The Altair Community is migrating to a new platform to provide a better experience for you. In preparation for the migration, the Altair Community is on read-only mode from October 28 - November 6, 2024. Technical support via cases will continue to work as is. For any urgent requests from Students/Faculty members, please submit the form linked here
Time Series & Prediction Label Value Range
Following the tutorials from 2010, "Rapidminer 5.0 Video Tutorial #10 - Financial Time Series Modeling" from Thomas Ott,
I get prediction labels in the format '31.000' etc., while my actual label values are between 0 and 9 (see below).
What's going on here?
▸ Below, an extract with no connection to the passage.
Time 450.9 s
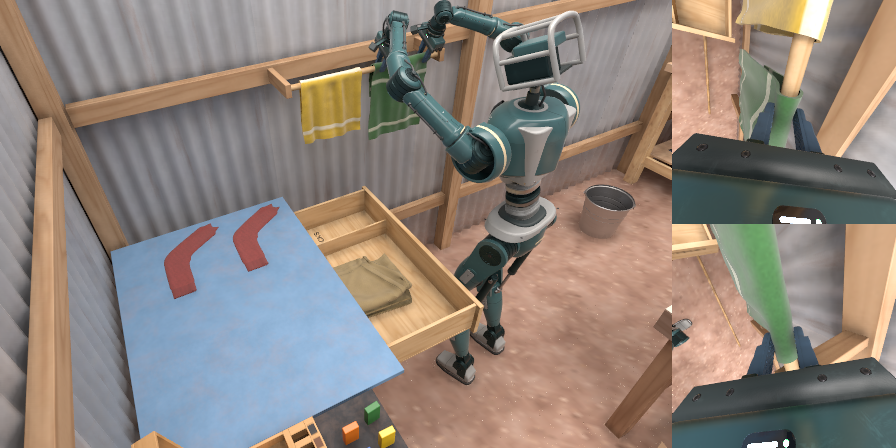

Is it because of my RM-Version, or did I made an unforced mistake?
Who can help?
PS:
Label = n1
My out of sample data are the last 10 of a bigger sample (youngest).
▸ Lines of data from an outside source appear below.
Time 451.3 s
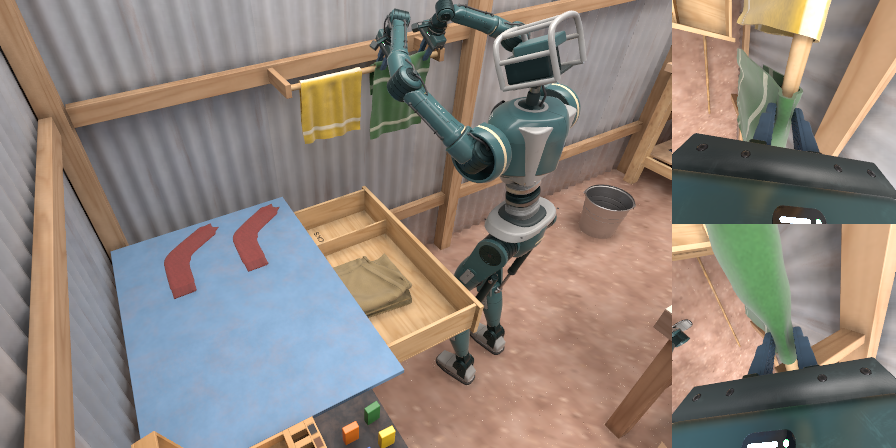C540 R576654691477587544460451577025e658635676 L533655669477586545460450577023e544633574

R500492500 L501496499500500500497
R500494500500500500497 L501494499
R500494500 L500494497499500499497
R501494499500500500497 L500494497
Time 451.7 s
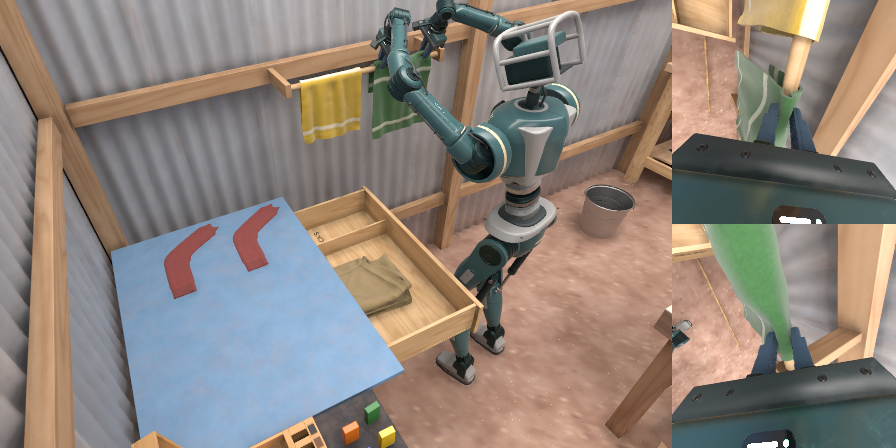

My inner sample data is of the rest of the data (historically earlier).
PS: Are there any new videos- related to time series available/found?
Tagged:
0
Answers
I'm not sure what your process looks like and what algorithm you are using but if you remember from my tutorials that point forecasting was not as robust as trend forecasting in RapidMiner. If you want to do get point forecasts I suggest using the forecast library and R and wrapping it inside RapidMiner.
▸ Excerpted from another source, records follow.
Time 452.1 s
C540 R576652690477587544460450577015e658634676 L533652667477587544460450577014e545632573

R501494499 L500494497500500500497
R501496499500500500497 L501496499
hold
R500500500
There is one updated written tutorial in Vijay and Bala's book, I think Chapter 10.
Thank you for the response Thomas,
Actually I want to predict directions but I'm wondering about the value ranges in the forecast.
Can you confirm that I made no significant mistake and that this is still the right way to do so?
Here is my process (Attachment)....
I see that you're using an SVM with a dot kernel. What is this time series? Production units? Sales? The application of the SVM, it's kernel, C value, and gamma can have a dramatic effect on the forecasting the direction of your time series (see attached). Without knowing the data, it almost looks like a GLM would work better but I would check.
C vs gamma
Hello T-Bone, thank you for the response.
I see the C-parameter of the SVM operator but no gamma. How did you produced the image 'C vs gamma'
The data is real live data (see attachment).
If I had 100 datasets could I use 90 of them as inner sample data and 10 of the 100 as outer sample/validation data?
Should the validation data be younger then the training data?
Thank you for the advices.
Ah yes, the gamma parameter becomes available once you change the kernel from dot to anything else. So I changed it to an RBF kernel, which tends to perform better in time series. I also took your process and then created a parameter optimization scheme on it. Once the C and gamma changed, the results started to come into line.
With respect to your question on using a Cross or Split Validation, you could try those operators but then you lose the dependency of the time series.
Note: I don;t know how powerful your machine is but the more parameters you choose to optimize will increase the run time.
Thank you very very much Thomas.
It's wonderful. I'm speechless.
A few questions remain.
If I understand it right, I now can take the best performing C- and gamma parameters from the log, rewire the setup and use them "hard coded" to get the best predictions for the complete dataset in a shorter time. Is this right?
A prediction for an up-to-date tomorrow data is represented in the last row of the result. Is this right?
With respect to your first question, yes. The optimized values of C and gamma can now be used in your process. Just put them into the parameters and run your process again. This time faster.
With respect to your last question, yes you should expect the value to be lower. When using Windowing and setting your Label column, you will shift back your label value in time and use the window to predict the value for the current window. It's a bit confusing but for a refresheer check out this Community thread: http://community.rapidminer.com/t5/RapidMiner-Studio/Time-Series-using-Windowing-operator-in-RapidMiner/m-p/31791
In cases like this I usually convert the label to Down or Up values using the Classify by Trend operator. Good luck!
Thank you Thomas,
Currently I have no idea how to use the Classify by Trend Operator.
But since I will write to Excel I can classify via VBA.
Are there any usefull features to determine overfitting in RM?
In this case, what do you think perfomance wise about SVM versus Recurrent Neural Networks?
I tried RNN a little bit in TensorFlow (with no success, still learning).
PS: I tried to give you thumb up, but my browser fails at that point.